Joined up Government in the Cabinet Office mean my units working closely with others in the centres such as the Performance and Innovation Unit and Forward Strategy Unit, the DPM’s Social Exclusion and Regional Co-ordination Units, and Sally Morgan’s work with the Women and Equality Unit. All with a more intense focus on delivery. In addition, Wendy Thomson, who will be known to many of you from her local government experience, is heading the newly set up Office of Public Services Reform, based in the Cabinet Office and reporting to the Prime Minister. Wendy will work for that renaissance in quality and status of public services that we all want.
This Office of Public Services Reform’s wider remit will cover the full range of services including central and local government and public bodies. Working with the Civil Service Corporate Management team and others, Wendy will look more fundamentally at current structures, systems, incentives, skills, and how we measure customer satisfaction.
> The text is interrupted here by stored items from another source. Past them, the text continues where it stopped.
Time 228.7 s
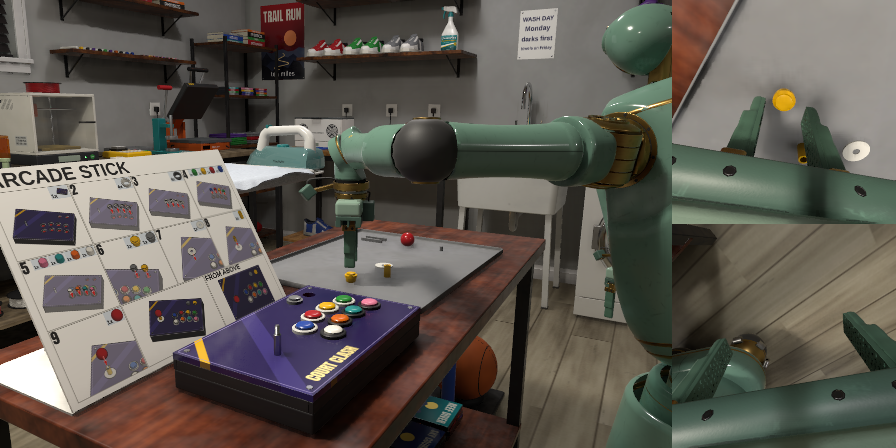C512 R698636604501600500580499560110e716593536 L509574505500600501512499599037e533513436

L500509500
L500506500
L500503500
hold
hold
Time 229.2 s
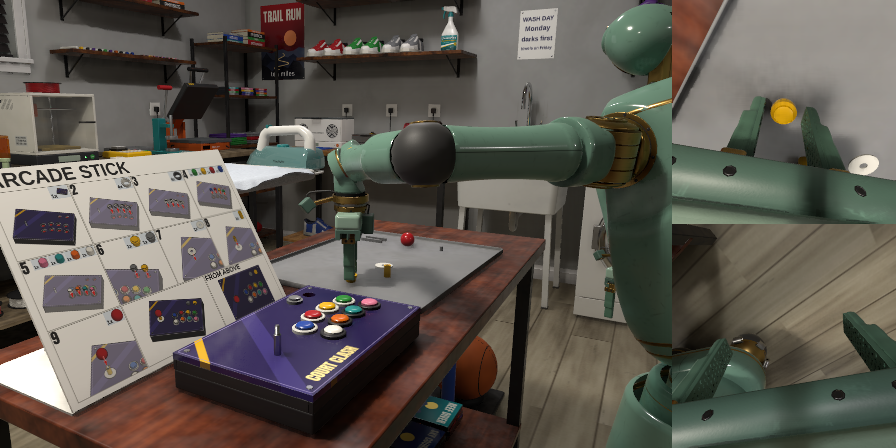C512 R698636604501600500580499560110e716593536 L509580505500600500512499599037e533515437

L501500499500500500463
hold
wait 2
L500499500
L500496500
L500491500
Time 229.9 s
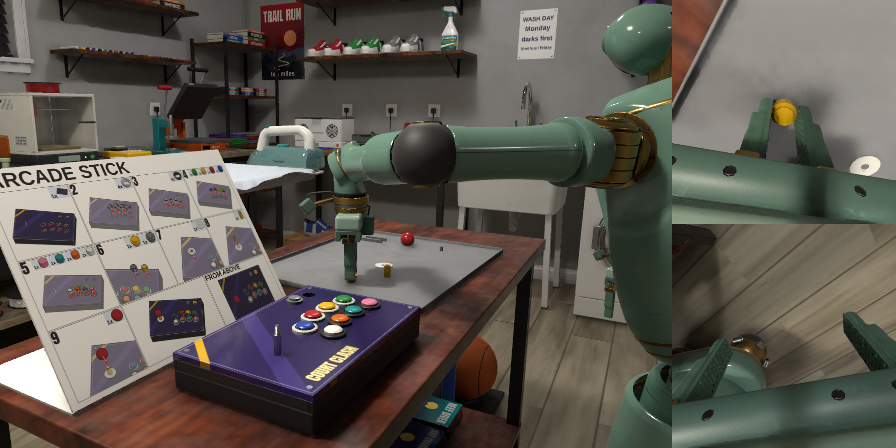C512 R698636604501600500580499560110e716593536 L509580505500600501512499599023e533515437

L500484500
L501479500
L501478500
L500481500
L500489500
These will be lean units, built largely with existing Cabinet Office resources, but they will strengthen the centre in the major challenge of this term – how to drive and deliver change.
Our public services symbolise the spirit of community. Collective provision, not the market, is the best way to ensure that the majority gets the opportunity and security that the few at the top take for granted. We all accept that change is essential. But all know it won’t be easy. We will certainly need your help in our second term in office. So from the start, let us work in partnership to ensure a bright future for the public services in Britain.